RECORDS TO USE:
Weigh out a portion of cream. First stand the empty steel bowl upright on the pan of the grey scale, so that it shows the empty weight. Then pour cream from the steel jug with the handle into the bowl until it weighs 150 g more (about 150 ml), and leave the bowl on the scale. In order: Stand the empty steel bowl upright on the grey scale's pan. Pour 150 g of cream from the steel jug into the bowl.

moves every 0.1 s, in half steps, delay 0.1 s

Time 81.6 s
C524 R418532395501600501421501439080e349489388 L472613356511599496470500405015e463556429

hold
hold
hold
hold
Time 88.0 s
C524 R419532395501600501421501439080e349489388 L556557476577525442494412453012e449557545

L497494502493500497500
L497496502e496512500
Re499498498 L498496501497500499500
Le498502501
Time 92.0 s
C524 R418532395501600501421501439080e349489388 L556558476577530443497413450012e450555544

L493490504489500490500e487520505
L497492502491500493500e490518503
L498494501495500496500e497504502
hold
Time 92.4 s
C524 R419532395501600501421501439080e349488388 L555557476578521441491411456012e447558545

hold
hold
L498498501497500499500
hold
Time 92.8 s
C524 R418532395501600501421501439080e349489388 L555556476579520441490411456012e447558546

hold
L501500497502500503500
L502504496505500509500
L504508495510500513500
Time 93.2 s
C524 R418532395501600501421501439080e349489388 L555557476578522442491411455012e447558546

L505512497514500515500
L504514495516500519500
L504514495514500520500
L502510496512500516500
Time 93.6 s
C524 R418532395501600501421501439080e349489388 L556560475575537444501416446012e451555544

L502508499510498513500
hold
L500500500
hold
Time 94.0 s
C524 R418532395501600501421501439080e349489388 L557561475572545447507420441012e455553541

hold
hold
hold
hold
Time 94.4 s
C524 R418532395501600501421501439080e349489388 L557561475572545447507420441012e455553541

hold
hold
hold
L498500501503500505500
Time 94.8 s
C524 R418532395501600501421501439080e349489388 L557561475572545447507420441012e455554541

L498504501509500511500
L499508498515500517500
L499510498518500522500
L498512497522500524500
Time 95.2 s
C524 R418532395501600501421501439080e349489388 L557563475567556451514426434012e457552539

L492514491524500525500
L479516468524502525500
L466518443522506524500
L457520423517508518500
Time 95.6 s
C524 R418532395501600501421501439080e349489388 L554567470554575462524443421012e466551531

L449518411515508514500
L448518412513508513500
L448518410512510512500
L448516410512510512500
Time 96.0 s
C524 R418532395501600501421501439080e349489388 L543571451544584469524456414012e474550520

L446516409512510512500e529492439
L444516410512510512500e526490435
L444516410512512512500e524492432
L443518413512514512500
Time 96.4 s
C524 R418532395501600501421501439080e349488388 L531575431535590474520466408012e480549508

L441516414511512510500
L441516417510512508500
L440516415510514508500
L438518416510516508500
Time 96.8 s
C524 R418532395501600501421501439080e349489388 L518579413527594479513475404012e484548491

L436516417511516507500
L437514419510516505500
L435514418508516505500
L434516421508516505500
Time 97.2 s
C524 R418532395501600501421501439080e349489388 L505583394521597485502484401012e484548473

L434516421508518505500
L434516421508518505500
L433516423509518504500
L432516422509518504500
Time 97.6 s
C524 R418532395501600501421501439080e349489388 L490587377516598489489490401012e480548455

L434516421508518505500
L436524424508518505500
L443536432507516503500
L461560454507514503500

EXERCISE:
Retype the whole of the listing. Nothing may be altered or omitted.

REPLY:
Weigh out a portion of cream. First stand the empty steel bowl upright on the pan of the grey scale, so that it shows the empty weight. Then pour cream from the steel jug with the handle into the bowl until it weighs 150 g more (about 150 ml), and leave the bowl on the scale. In order: Stand the empty steel bowl upright on the grey scale's pan. Pour 150 g of cream from the steel jug into the bowl.

moves every 0.1 s, in half steps, delay 0.1 s

Time 81.6 s
C524 R418532395501600501421501439080e349489388 L472613356511599496470500405015e463556429

hold
hold
hold
hold
Time 88.0 s
C524 R419532395501600501421501439080e349489388 L556557476577525442494412453012e449557545

L497494502493500497500
L497496502e496512500
Re499498498 L498496501497500499500
Le498502501
Time 92.0 s
C524 R418532395501600501421501439080e349489388 L556558476577530443497413450012e450555544

L493490504489500490500e487520505
L497492502491500493500e490518503
L498494501495500496500e497504502
hold
Time 92.4 s
C524 R419532395501600501421501439080e349488388 L555557476578521441491411456012e447558545

hold
hold
L498498501497500499500
hold
Time 92.8 s
C524 R418532395501600501421501439080e349489388 L555556476579520441490411456012e447558546

hold
L501500497502500503500
L502504496505500509500
L504508495510500513500
Time 93.2 s
C524 R418532395501600501421501439080e349489388 L555557476578522442491411455012e447558546

L505512497514500515500
L504514495516500519500
L504514495514500520500
L502510496512500516500
Time 93.6 s
C524 R418532395501600501421501439080e349489388 L556560475575537444501416446012e451555544

L502508499510498513500
hold
L500500500
hold
Time 94.0 s
C524 R418532395501600501421501439080e349489388 L557561475572545447507420441012e455553541

hold
hold
hold
hold
Time 94.4 s
C524 R418532395501600501421501439080e349489388 L557561475572545447507420441012e455553541

hold
hold
hold
L498500501503500505500
Time 94.8 s
C524 R418532395501600501421501439080e349489388 L557561475572545447507420441012e455554541

L498504501509500511500
L499508498515500517500
L499510498518500522500
L498512497522500524500
Time 95.2 s
C524 R418532395501600501421501439080e349489388 L557563475567556451514426434012e457552539

L492514491524500525500
L479516468524502525500
L466518443522506524500
L457520423517508518500
Time 95.6 s
C524 R418532395501600501421501439080e349489388 L554567470554575462524443421012e466551531

L449518411515508514500
L448518412513508513500
L448518410512510512500
L448516410512510512500
Time 96.0 s
C524 R418532395501600501421501439080e349489388 L543571451544584469524456414012e474550520

L446516409512510512500e529492439
L444516410512510512500e526490435
L444516410512512512500e524492432
L443518413512514512500
Time 96.4 s
C524 R418532395501600501421501439080e349488388 L531575431535590474520466408012e480549508

L441516414511512510500
L441516417510512508500
L440516415510514508500
L438518416510516508500
Time 96.8 s
C524 R418532395501600501421501439080e349489388 L518579413527594479513475404012e484548491

L436516417511516507500
L437514419510516505500
L435514418508516505500
L434516421508516505500
Time 97.2 s
C524 R418532395501600501421501439080e349489388 L505583394521597485502484401012e484548473

L434516421508518505500
L434516421508518505500
L433516423509518504500
L432516422509518504500
Time 97.6 s
C524 R418532395501600501421501439080e349489388 L490587377516598489489490401012e480548455

L434516421508518505500
L436524424508518505500
L443536432507516503500
L461560454507514503500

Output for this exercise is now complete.